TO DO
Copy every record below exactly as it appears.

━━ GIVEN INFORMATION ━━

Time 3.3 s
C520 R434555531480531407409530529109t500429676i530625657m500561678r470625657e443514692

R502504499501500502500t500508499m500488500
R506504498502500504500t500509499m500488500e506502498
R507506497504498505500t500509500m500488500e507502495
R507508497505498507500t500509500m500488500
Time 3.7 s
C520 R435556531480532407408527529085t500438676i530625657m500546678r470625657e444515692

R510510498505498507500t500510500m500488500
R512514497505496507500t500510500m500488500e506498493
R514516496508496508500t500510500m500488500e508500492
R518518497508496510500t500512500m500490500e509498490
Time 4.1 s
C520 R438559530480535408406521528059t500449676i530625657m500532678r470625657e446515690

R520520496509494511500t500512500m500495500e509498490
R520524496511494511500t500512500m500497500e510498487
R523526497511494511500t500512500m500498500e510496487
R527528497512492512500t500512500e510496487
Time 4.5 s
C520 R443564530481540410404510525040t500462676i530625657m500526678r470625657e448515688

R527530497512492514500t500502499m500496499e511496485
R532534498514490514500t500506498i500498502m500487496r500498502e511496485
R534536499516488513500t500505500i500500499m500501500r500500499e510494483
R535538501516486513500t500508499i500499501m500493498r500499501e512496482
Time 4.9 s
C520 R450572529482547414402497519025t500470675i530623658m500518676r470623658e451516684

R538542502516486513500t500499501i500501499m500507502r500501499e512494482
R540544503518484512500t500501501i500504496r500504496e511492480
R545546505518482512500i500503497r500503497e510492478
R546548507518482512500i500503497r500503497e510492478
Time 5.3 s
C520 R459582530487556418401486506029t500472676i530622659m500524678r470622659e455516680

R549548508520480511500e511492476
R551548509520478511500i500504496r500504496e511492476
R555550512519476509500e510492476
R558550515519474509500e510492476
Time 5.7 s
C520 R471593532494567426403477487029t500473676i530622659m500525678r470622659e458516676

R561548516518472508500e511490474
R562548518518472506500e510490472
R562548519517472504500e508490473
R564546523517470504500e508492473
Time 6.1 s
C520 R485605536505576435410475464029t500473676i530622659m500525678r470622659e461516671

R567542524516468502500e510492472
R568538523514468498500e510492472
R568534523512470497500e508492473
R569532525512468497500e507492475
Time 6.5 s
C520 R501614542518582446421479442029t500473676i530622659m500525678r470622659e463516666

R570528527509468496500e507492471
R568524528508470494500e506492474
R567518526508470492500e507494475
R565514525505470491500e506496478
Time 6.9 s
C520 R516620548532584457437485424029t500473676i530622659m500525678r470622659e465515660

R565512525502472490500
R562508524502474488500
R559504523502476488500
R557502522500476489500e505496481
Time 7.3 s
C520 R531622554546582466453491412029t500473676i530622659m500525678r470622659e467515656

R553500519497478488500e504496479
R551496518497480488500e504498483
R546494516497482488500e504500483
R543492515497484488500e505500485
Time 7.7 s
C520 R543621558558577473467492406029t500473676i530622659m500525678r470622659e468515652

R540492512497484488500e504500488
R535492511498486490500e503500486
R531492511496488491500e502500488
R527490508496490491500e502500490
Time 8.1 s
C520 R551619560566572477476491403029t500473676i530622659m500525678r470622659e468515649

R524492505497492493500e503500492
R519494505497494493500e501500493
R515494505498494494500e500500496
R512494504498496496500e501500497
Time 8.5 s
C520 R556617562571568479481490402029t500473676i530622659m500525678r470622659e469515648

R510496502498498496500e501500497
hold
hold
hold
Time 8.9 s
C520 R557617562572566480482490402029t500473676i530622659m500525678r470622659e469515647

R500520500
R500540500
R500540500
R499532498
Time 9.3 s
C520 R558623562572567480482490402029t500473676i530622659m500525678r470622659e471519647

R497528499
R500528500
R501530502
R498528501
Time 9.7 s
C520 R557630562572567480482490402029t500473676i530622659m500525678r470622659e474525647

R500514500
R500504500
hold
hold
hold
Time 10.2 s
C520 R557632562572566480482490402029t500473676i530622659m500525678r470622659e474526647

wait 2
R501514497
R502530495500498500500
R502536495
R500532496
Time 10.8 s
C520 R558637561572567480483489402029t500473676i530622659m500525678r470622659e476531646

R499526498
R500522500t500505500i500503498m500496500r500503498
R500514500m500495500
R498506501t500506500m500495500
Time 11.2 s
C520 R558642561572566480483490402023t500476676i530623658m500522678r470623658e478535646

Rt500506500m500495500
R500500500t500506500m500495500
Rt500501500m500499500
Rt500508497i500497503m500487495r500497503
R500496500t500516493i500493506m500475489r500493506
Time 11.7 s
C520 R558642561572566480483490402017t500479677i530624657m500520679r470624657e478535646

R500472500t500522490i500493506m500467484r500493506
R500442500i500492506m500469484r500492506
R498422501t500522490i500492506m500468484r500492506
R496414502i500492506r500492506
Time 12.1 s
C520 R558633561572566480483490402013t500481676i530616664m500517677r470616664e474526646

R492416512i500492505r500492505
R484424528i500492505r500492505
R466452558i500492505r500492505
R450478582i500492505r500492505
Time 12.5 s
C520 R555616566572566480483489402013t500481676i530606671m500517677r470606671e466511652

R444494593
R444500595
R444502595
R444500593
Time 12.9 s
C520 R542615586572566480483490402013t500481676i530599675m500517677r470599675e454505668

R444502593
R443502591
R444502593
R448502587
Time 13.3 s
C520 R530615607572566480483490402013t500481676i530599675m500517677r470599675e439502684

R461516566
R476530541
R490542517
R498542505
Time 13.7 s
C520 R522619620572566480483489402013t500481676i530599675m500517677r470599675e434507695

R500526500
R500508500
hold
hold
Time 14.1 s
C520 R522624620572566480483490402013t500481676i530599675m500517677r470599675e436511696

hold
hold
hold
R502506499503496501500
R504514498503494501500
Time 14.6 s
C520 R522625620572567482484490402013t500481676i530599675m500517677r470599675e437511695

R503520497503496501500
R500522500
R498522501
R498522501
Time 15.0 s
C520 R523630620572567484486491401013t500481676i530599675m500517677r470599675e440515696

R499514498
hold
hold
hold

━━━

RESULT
Time 3.3 s
C520 R434555531480531407409530529109t500429676i530625657m500561678r470625657e443514692

R502504499501500502500t500508499m500488500
R506504498502500504500t500509499m500488500e506502498
R507506497504498505500t500509500m500488500e507502495
R507508497505498507500t500509500m500488500
Time 3.7 s
C520 R435556531480532407408527529085t500438676i530625657m500546678r470625657e444515692

R510510498505498507500t500510500m500488500
R512514497505496507500t500510500m500488500e506498493
R514516496508496508500t500510500m500488500e508500492
R518518497508496510500t500512500m500490500e509498490
Time 4.1 s
C520 R438559530480535408406521528059t500449676i530625657m500532678r470625657e446515690

R520520496509494511500t500512500m500495500e509498490
R520524496511494511500t500512500m500497500e510498487
R523526497511494511500t500512500m500498500e510496487
R527528497512492512500t500512500e510496487
Time 4.5 s
C520 R443564530481540410404510525040t500462676i530625657m500526678r470625657e448515688

R527530497512492514500t500502499m500496499e511496485
R532534498514490514500t500506498i500498502m500487496r500498502e511496485
R534536499516488513500t500505500i500500499m500501500r500500499e510494483
R535538501516486513500t500508499i500499501m500493498r500499501e512496482
Time 4.9 s
C520 R450572529482547414402497519025t500470675i530623658m500518676r470623658e451516684

R538542502516486513500t500499501i500501499m500507502r500501499e512494482
R540544503518484512500t500501501i500504496r500504496e511492480
R545546505518482512500i500503497r500503497e510492478
R546548507518482512500i500503497r500503497e510492478
Time 5.3 s
C520 R459582530487556418401486506029t500472676i530622659m500524678r470622659e455516680

R549548508520480511500e511492476
R551548509520478511500i500504496r500504496e511492476
R555550512519476509500e510492476
R558550515519474509500e510492476
Time 5.7 s
C520 R471593532494567426403477487029t500473676i530622659m500525678r470622659e458516676

R561548516518472508500e511490474
R562548518518472506500e510490472
R562548519517472504500e508490473
R564546523517470504500e508492473
Time 6.1 s
C520 R485605536505576435410475464029t500473676i530622659m500525678r470622659e461516671

R567542524516468502500e510492472
R568538523514468498500e510492472
R568534523512470497500e508492473
R569532525512468497500e507492475
Time 6.5 s
C520 R501614542518582446421479442029t500473676i530622659m500525678r470622659e463516666

R570528527509468496500e507492471
R568524528508470494500e506492474
R567518526508470492500e507494475
R565514525505470491500e506496478
Time 6.9 s
C520 R516620548532584457437485424029t500473676i530622659m500525678r470622659e465515660

R565512525502472490500
R562508524502474488500
R559504523502476488500
R557502522500476489500e505496481
Time 7.3 s
C520 R531622554546582466453491412029t500473676i530622659m500525678r470622659e467515656

R553500519497478488500e504496479
R551496518497480488500e504498483
R546494516497482488500e504500483
R543492515497484488500e505500485
Time 7.7 s
C520 R543621558558577473467492406029t500473676i530622659m500525678r470622659e468515652

R540492512497484488500e504500488
R535492511498486490500e503500486
R531492511496488491500e502500488
R527490508496490491500e502500490
Time 8.1 s
C520 R551619560566572477476491403029t500473676i530622659m500525678r470622659e468515649

R524492505497492493500e503500492
R519494505497494493500e501500493
R515494505498494494500e500500496
R512494504498496496500e501500497
Time 8.5 s
C520 R556617562571568479481490402029t500473676i530622659m500525678r470622659e469515648

R510496502498498496500e501500497
hold
hold
hold
Time 8.9 s
C520 R557617562572566480482490402029t500473676i530622659m500525678r470622659e469515647

R500520500
R500540500
R500540500
R499532498
Time 9.3 s
C520 R558623562572567480482490402029t500473676i530622659m500525678r470622659e471519647

R497528499
R500528500
R501530502
R498528501
Time 9.7 s
C520 R557630562572567480482490402029t500473676i530622659m500525678r470622659e474525647

R500514500
R500504500
hold
hold
hold
Time 10.2 s
C520 R557632562572566480482490402029t500473676i530622659m500525678r470622659e474526647

wait 2
R501514497
R502530495500498500500
R502536495
R500532496
Time 10.8 s
C520 R558637561572567480483489402029t500473676i530622659m500525678r470622659e476531646

R499526498
R500522500t500505500i500503498m500496500r500503498
R500514500m500495500
R498506501t500506500m500495500
Time 11.2 s
C520 R558642561572566480483490402023t500476676i530623658m500522678r470623658e478535646

Rt500506500m500495500
R500500500t500506500m500495500
Rt500501500m500499500
Rt500508497i500497503m500487495r500497503
R500496500t500516493i500493506m500475489r500493506
Time 11.7 s
C520 R558642561572566480483490402017t500479677i530624657m500520679r470624657e478535646

R500472500t500522490i500493506m500467484r500493506
R500442500i500492506m500469484r500492506
R498422501t500522490i500492506m500468484r500492506
R496414502i500492506r500492506
Time 12.1 s
C520 R558633561572566480483490402013t500481676i530616664m500517677r470616664e474526646

R492416512i500492505r500492505
R484424528i500492505r500492505
R466452558i500492505r500492505
R450478582i500492505r500492505
Time 12.5 s
C520 R555616566572566480483489402013t500481676i530606671m500517677r470606671e466511652

R444494593
R444500595
R444502595
R444500593
Time 12.9 s
C520 R542615586572566480483490402013t500481676i530599675m500517677r470599675e454505668

R444502593
R443502591
R444502593
R448502587
Time 13.3 s
C520 R530615607572566480483490402013t500481676i530599675m500517677r470599675e439502684

R461516566
R476530541
R490542517
R498542505
Time 13.7 s
C520 R522619620572566480483489402013t500481676i530599675m500517677r470599675e434507695

R500526500
R500508500
hold
hold
Time 14.1 s
C520 R522624620572566480483490402013t500481676i530599675m500517677r470599675e436511696

hold
hold
hold
R502506499503496501500
R504514498503494501500
Time 14.6 s
C520 R522625620572567482484490402013t500481676i530599675m500517677r470599675e437511695

R503520497503496501500
R500522500
R498522501
R498522501
Time 15.0 s
C520 R523630620572567484486491401013t500481676i530599675m500517677r470599675e440515696

R499514498
hold
hold
hold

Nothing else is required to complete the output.